La peinture de personnages jouissait d'une telle faveur qu'on peut penser que c'est la façon dont la traitaient Monet et ses amis qui a tant irrité leurs contemporains. Les peintres académiques avaient fait le portrait de Monsieur Tout-le-monde en Léonidas ou en Ulysse, de sa bourgeoise en belle Hélène ou vertueuse Diane, tout en les idéalisant à l'antique. Le citoyen qui se promène dans un tableau de Monet est représenté comme un petit fanion battant au vent.

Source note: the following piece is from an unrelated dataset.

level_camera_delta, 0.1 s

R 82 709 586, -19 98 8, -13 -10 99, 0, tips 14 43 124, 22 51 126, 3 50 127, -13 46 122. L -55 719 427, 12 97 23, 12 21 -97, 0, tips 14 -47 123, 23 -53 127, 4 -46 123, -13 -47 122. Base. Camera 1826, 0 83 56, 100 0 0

Tout comme une touffe d'herbe ou un nuage de fumée, il n'est ni plus ni moins qu'un support de la lumière. "C'est donc à cela que je ressemble, tandis que je flâne Boulevard des Capucines ?... La peste m'emporte, vous moquez-vous de moi ?" s'enflamme le critique Louis Leroy lors de la première exposition commune.
Ce que l'on sentait poindre dans les séries des meules, des peupliers et des cathédrales se manifeste pleinement: l'impressionniste est devenu un symboliste qui célèbre les noces mystiques de la brume et de l'architecture, de la matière et de l'atmosphère, de la pierre et de la lumière.
Monet imaginait parfois être né aveugle, retrouver subitement la vue et se mettre à peindre ce qui se trouvait devant lui sans savoir de quoi il s'agissait. C'est ce tout premier regard du peintre sur son sujet qui lui semblait le plus honnête car le moins mêlé de projections et d'idées toutes faites. Cette préoccupation l'amena à étudier les variations atmosphériques d'une image. Le sujet n'est pas ce qu'il est mais ce que la lumière en fait.
Le citoyen qui se promène dans un tableau de Monet est représenté comme un petit fanion battant au vent. Tout comme une touffe d'herbe ou un nuage de fumée, il n'est ni plus ni moins qu'un support de la lumière.
Monet est un de ces pionniers qui ont ainsi fait de la nature leur atelier. L'apparition de la peinture en tubes rendait cela possible; on n'imagine guère un peintre faire son mélange d'huile et pigment sur place, du moins pas dans le vent âpre de la Normandie.